Sem-terra completam um mês na prisão
DivulgaçãoSem acusação formalArlindo de Matos, Luiz Castorino, Aristides Lisboa, José Calixto, Valdecir Bordignon e (agachado) Lorival Lesse
Sem-terra completam um mês na prisão
Ministério Público e juíza têm opiniões diferentes sobre os lavradores presos durante desocupação de fazenda em Ortigueira
Dimitri do Valle
Os seis trabalhadores rurais sem-terra presos na desocupação da fazenda Santa Maria, em Ortigueira, completaram ontem um mês de prisão. O grupo está recolhido ao presídio Hildebrando de Souza, em Ponta Grossa. Oficialmente, até o momento, os sem-terra não foram acusados formalmente pelo Ministério Público. A promotora de Justiça em Ortigueira, Caroline Teixeira de Sá, pediu o arquivamento do processo ao argumentar que não encontrou motivos para a prisão dos seis agricultores. Sem acusação, eles teriam de ser soltos após dez dias de reclusão.
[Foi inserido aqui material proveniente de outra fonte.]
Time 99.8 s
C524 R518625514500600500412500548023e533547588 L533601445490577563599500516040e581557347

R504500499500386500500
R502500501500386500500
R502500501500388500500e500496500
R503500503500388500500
Mas a juíza Adriana Katsurayama não aceitou o pronunciamento do Ministério Público e remeteu o processo à Procuradoria Geral da Justiça, em Curitiba. O promotor Moacir Gonçalves Nogueira Neto, que assessora o Procurador Geral do Estado, Gilberto Giacóia, em matérias criminais, informou ontem que vai se pronunciar sobre o caso até a próxima terça-feira. Os seis sem-terra presos foram acusados pela Secretaria da Segurança de formação de quadrilha, resistência à prisão, porte ilegal de arma e esbulho (apropriação).
Segundo o promotor Moacir Gonçalves Nogueira Neto, são três as hipóteses que a Procuradoria poderá adotar. A primeira é Gilberto Giacóia não concordar com o pronunciamento da promotora Caroline Teixeira de Sá e designar outro representante do Ministério Público para oferecer a denúncia contra os sem-terra. A segunda tese é a ratificação do pedido de arquivamento do processo que a juíza Adriana Fernandes seria obrigada a acatar. A terceira, que é considerada a menos provável, pode ser a solicitação de novas investigações sobre os supostos crimes cometidos pelos sem-terra. Para o coordenador estadual do Movimento dos Trabalhadores Rurais Sem Terra (MST), Roberto Baggio, o posicionamento do Ministério Público em Ortigueira comprovou que as prisões feitas na desocupação da fazenda Santa Maria foram ilegais.
Baggio considera que as prisões de outras 35 lideranças, que permanecem encarceradas em Paranavaí, seguiram critérios meramente políticos por parte do governo do Estado. Mas a prisão dos seis líderes sem-terra em Ortigueira foi considerada a mais grave pelo MST. Alguns deles teriam sido submetidos a sessões de afogamento e obrigados por policiais militares a comer esterco. A Secretaria da Segurança nega a acusação. Os sem-terra presos em Ponta Grossa são: Valdecir Bordignon, José Pedro Calixto, Lorival Lesse, Aristides dos Santos Lisboa, Arlindo de Matos e Luiz Castorino.